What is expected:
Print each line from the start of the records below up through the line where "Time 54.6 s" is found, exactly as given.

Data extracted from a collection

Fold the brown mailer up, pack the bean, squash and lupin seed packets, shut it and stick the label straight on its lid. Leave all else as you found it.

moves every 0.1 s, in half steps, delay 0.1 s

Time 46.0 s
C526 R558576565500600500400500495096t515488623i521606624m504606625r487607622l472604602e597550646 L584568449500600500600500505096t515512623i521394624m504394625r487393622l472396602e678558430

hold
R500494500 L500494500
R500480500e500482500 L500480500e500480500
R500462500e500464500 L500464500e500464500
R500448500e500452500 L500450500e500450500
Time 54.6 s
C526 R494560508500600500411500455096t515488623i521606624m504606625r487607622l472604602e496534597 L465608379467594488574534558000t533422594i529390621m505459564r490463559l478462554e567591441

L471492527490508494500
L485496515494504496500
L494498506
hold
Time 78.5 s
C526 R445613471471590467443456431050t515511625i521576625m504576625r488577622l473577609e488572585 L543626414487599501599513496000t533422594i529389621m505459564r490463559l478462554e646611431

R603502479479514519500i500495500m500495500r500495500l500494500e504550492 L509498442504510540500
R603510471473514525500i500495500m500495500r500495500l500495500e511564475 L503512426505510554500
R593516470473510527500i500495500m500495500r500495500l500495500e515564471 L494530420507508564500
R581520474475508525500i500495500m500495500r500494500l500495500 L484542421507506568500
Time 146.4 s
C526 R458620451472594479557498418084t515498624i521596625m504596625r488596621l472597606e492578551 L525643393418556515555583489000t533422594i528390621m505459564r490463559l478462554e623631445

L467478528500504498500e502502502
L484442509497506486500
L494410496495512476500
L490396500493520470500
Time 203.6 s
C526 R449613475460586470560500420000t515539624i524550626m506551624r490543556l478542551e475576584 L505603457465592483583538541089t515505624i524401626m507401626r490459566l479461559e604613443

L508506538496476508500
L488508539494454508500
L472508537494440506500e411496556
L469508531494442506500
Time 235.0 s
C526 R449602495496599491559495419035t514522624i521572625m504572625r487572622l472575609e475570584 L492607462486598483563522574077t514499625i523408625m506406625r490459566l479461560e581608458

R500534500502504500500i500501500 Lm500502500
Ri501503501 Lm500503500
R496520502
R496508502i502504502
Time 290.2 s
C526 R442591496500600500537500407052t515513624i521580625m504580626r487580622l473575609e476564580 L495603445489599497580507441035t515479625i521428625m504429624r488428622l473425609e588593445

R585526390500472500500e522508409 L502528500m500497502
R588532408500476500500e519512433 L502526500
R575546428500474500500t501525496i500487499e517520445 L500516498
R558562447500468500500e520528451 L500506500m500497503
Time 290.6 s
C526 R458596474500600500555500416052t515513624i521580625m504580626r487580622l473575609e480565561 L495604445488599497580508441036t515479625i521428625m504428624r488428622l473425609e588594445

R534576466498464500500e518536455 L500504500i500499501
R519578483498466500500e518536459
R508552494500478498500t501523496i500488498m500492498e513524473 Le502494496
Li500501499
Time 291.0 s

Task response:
Fold the brown mailer up, pack the bean, squash and lupin seed packets, shut it and stick the label straight on its lid. Leave all else as you found it.

moves every 0.1 s, in half steps, delay 0.1 s

Time 46.0 s
C526 R558576565500600500400500495096t515488623i521606624m504606625r487607622l472604602e597550646 L584568449500600500600500505096t515512623i521394624m504394625r487393622l472396602e678558430

hold
R500494500 L500494500
R500480500e500482500 L500480500e500480500
R500462500e500464500 L500464500e500464500
R500448500e500452500 L500450500e500450500
Time 54.6 s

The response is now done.